What is at stake here is the very meaning of human agency, the meaning of being at-work in the world, being at-work as myself, and being at-work in a humanly excellent way. To clarify this claim, we must consider several aspects of human activity and human agency. Before doing so, we must first address the matter of competition and its significance for the things we do.

1. The Meaning of Competition.

We have already noted, in the discussion of coercion and constraint, the distortions that social pressures to get ahead introduce into athletics and other human activities. Yet unlike many of our activities-such as learning, doctoring, or even governing-athletics are intrinsically competitive. They involve a contest of single opponents or opposing teams, matching their talents against one another and seeking on that day or in this event to be better than the rest (or better than the best). Sometimes competition is friendly, a playful meeting of fellows who take pleasure in each other's achievements. Sometimes competition is fierce, mixed with a desire not only to see oneself victorious but to see one's opponent roundly defeated. Most often, competition mixes the friendly and the fierce: good friends are often rivals on the playing field, and bitter opponents often have a deep respect for one another as being worthy foes, demanding and evincing one's own best efforts.

But not all human activity, as we have noted, is intrinsically competitive and rivalrous. Consider, as a comparison to human sport, the activity of making music. It is certainly the case that musicians sometimes compete with one another: for first chair in the orchestra, for record contracts, for prizes and public esteem. But strictly speaking, when engaged in these rivalries they are not at work making music. Indeed, it seems misguided to say that music is in its essence a competitive activity-in the way Olympic running and professional chess are intrinsically competitive activities. When the string quartet or the symphony orchestra makes music, it has no opponent against whom it is competing.
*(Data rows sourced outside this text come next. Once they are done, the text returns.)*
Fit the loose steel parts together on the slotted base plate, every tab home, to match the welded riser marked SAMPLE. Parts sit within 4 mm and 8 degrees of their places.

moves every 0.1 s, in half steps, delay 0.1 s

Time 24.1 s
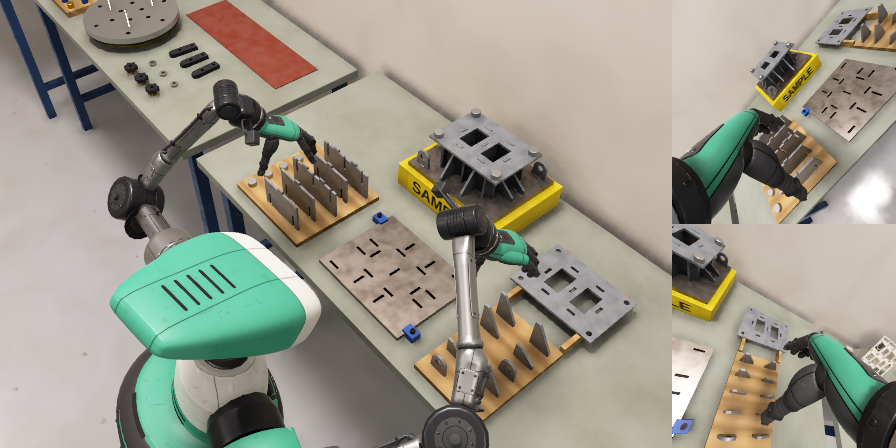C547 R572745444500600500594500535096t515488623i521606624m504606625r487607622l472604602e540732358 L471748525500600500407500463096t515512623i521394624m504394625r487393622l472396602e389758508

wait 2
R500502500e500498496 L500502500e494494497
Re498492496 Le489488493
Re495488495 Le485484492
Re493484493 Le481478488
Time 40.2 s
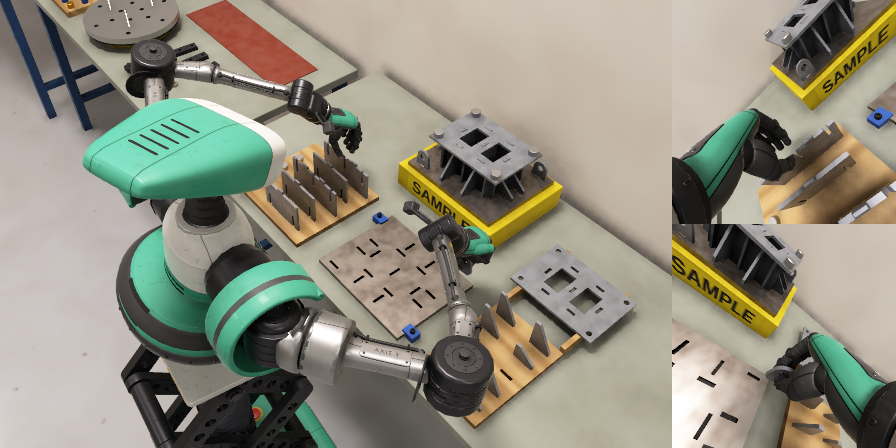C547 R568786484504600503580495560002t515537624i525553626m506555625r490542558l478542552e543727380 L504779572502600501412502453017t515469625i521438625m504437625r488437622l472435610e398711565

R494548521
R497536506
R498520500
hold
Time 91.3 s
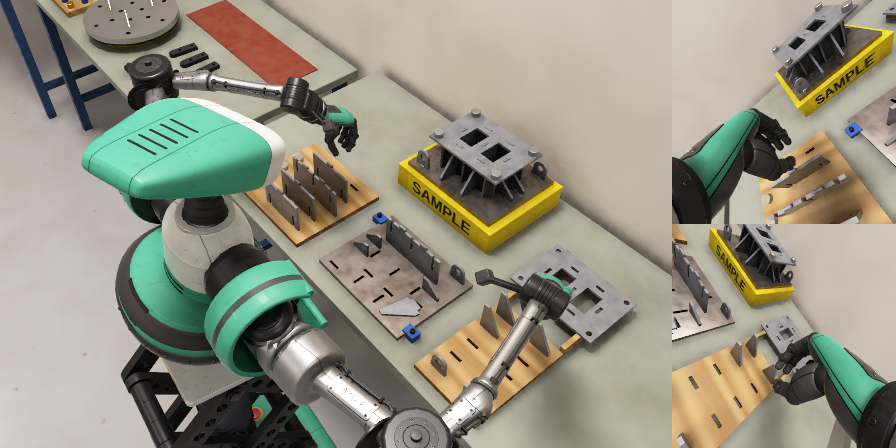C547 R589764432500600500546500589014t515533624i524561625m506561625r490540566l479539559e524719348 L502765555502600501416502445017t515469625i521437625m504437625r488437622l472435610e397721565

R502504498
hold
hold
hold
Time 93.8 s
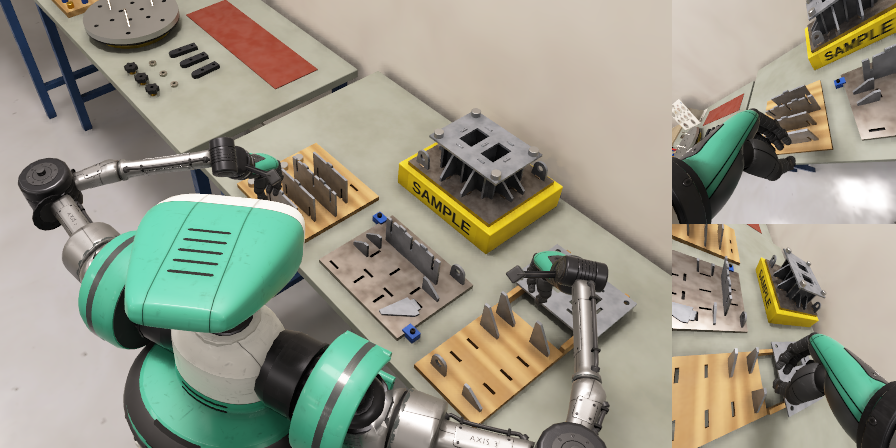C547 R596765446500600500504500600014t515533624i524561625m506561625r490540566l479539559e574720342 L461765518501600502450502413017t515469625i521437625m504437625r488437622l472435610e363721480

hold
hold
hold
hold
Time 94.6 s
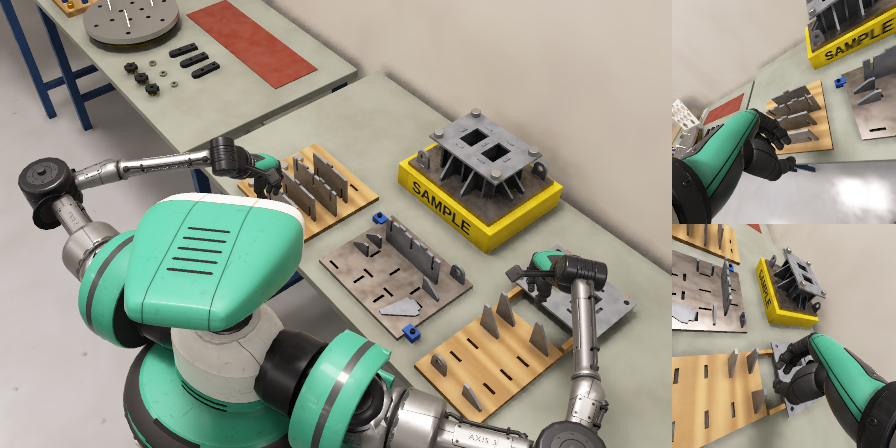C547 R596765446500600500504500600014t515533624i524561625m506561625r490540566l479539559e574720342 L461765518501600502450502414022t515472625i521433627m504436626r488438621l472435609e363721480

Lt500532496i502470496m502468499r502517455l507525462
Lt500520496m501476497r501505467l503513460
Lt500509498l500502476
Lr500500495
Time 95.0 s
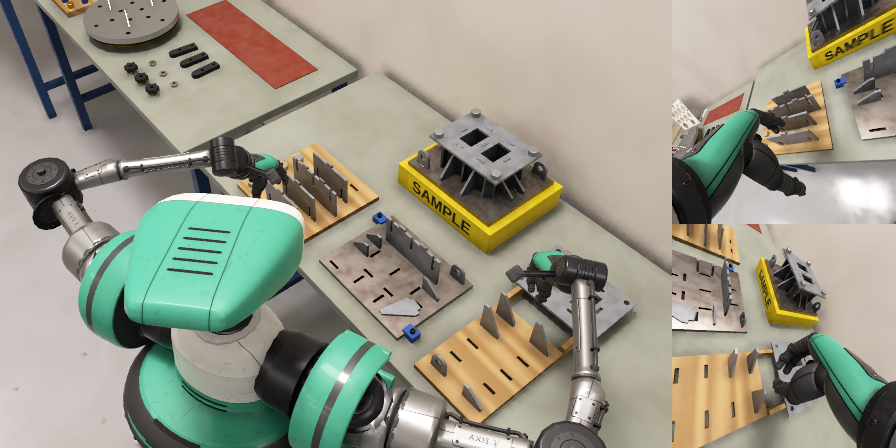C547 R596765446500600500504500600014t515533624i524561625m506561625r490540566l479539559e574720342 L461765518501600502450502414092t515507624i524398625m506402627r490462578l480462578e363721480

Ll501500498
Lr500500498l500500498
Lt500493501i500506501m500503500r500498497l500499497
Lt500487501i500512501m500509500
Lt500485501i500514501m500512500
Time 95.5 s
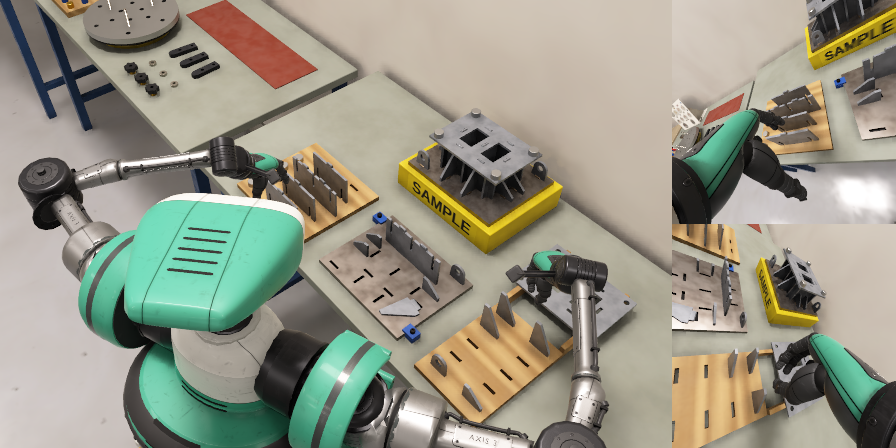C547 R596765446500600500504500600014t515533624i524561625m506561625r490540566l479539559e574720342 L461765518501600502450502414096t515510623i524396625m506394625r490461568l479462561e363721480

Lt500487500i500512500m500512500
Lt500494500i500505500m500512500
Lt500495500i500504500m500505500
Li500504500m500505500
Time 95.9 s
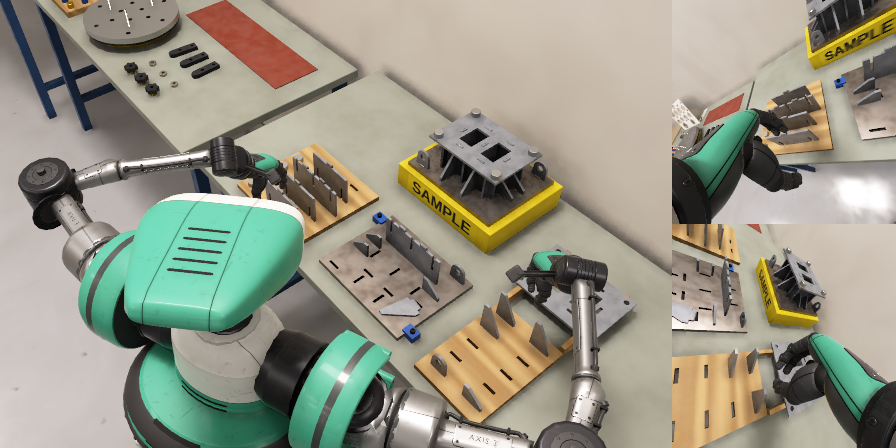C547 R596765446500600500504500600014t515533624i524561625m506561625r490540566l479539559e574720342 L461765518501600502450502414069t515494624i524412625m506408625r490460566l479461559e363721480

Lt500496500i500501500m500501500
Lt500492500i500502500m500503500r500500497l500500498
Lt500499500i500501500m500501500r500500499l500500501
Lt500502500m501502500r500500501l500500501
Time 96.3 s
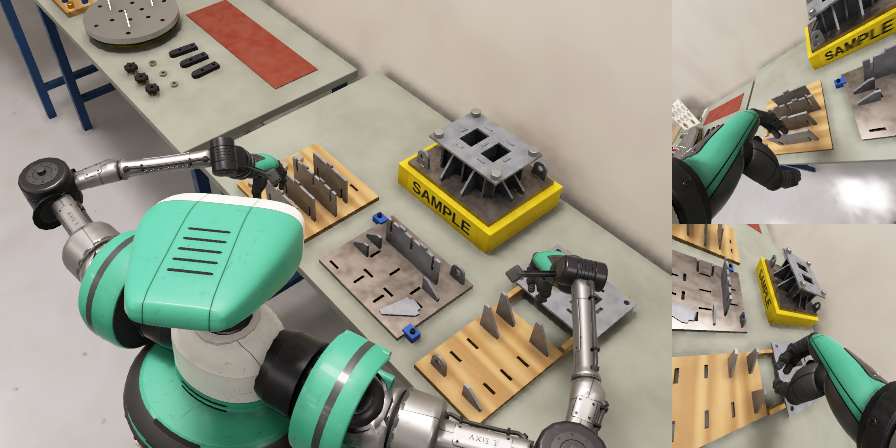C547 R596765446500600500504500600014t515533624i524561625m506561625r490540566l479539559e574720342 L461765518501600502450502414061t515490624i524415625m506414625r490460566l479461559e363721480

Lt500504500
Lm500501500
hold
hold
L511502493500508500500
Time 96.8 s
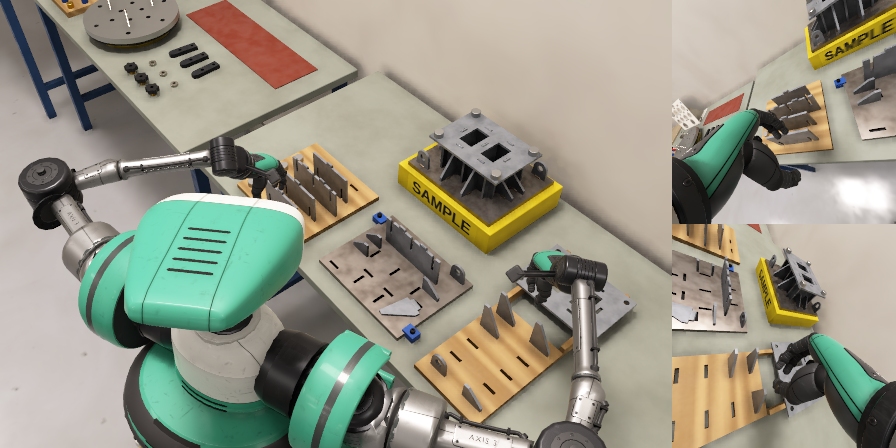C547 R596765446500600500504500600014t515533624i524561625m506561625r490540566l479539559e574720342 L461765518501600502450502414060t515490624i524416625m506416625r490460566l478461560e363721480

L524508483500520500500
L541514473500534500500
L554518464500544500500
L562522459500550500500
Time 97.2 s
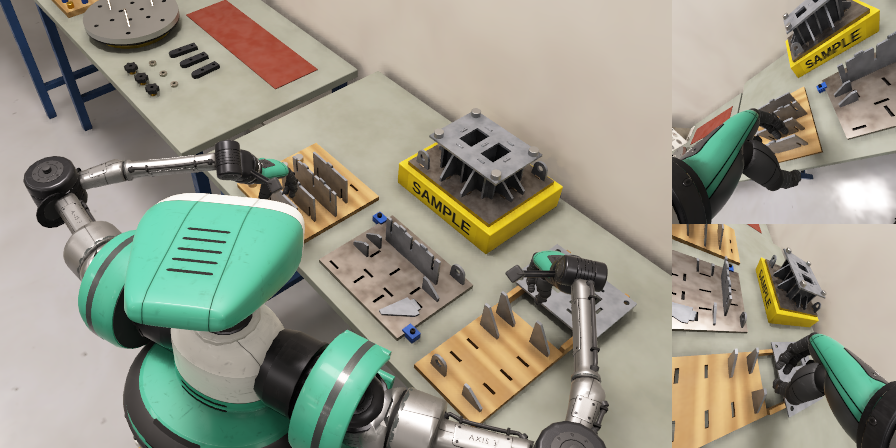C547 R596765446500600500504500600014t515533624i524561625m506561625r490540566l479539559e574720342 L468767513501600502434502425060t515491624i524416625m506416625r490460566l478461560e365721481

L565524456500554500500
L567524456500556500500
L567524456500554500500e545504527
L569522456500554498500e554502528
Moreover, no musician's performance or excellence can be "measured" in the same way as the shot-putter's or the runner's when he or she breaks a world record. To be sure, we can judge some musical performances as clearly better than others, and individuals strive to become better musicians than they were before. But the many forms of musical excellence seem to belie final comparative judgments about better and worse: two individuals can play the same sonata or sing the same song very differently but both excellently, each capturing something essential but something different in the music. Runners in the same race may run differently-with different styles, each embodying a different form of excellent running-but in the end we can say, at least in a given race, who is the "best."

And yet, even those activities that are intrinsically competitive, such as sports, are not simply competitive in their essence. The dignity of athletic activity is not defined only by winners and losers, faster and slower times, old records and new. Competition can sometimes blind us to the fact that it is not simply the separable, measurable, and comparative result that makes a performance excellent-but who is performing and how. The word "superior" itself captures this dichotomy, meaning both "better than one's competitor" but also denoting a performance or activity that is simply outstanding in itself. Excellent running seems to have a meaning-the human body in action, the grace and rhythm of the moving human form, the striving and exertion of the aspiring human runner-that is separable from competition, even when the runner is running competitively. Even in the most competitive activities, the deepest meaning may not be honorable victory, or beating one's best human opponents in a worthy way, but rather the human agent at-work in the world-especially the lived experience, for both the spectator and doer, of a humanly cultivated gift, excellently-at-work.

2. The Relationship between Doer and Deed.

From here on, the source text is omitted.